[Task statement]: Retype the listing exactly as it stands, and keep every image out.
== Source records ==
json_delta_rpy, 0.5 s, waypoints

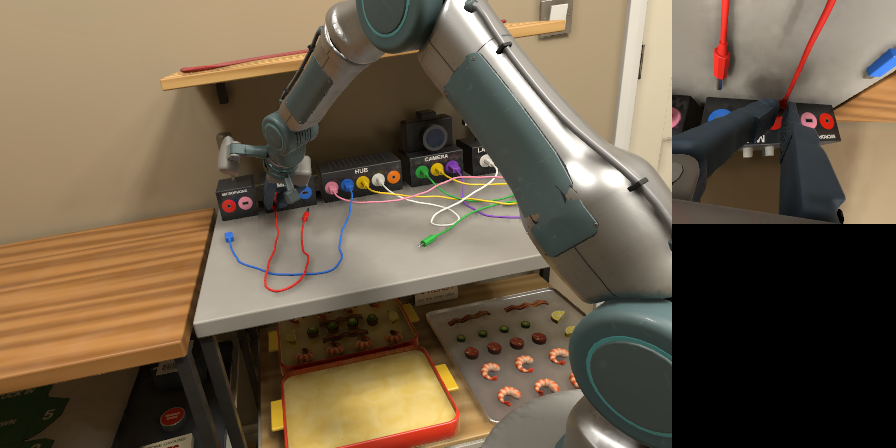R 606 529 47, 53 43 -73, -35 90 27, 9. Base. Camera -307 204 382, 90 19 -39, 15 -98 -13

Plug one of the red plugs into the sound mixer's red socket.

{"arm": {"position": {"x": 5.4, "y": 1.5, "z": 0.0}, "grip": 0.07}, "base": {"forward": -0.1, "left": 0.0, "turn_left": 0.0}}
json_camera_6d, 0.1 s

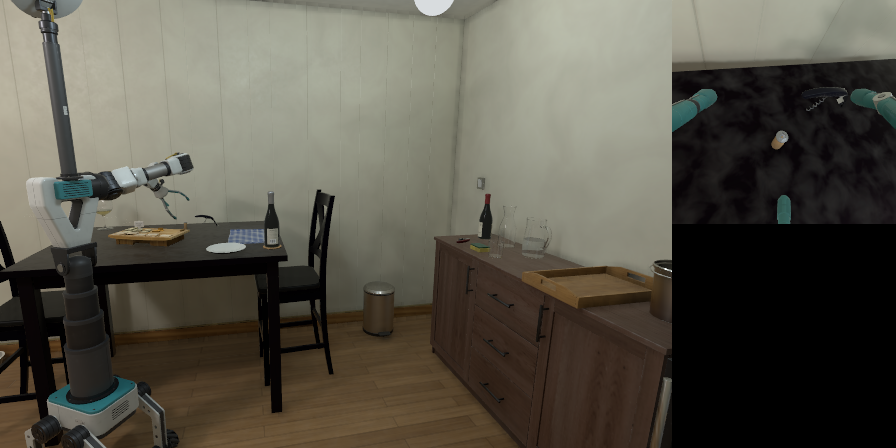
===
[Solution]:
json_delta_rpy, 0.5 s, waypoints

R 606 529 47, 53 43 -73, -35 90 27, 9. Base. Camera -307 204 382, 90 19 -39, 15 -98 -13

Plug one of the red plugs into the sound mixer's red socket.

{"arm": {"position": {"x": 5.4, "y": 1.5, "z": 0.0}, "grip": 0.07}, "base": {"forward": -0.1, "left": 0.0, "turn_left": 0.0}}
json_camera_6d, 0.1 s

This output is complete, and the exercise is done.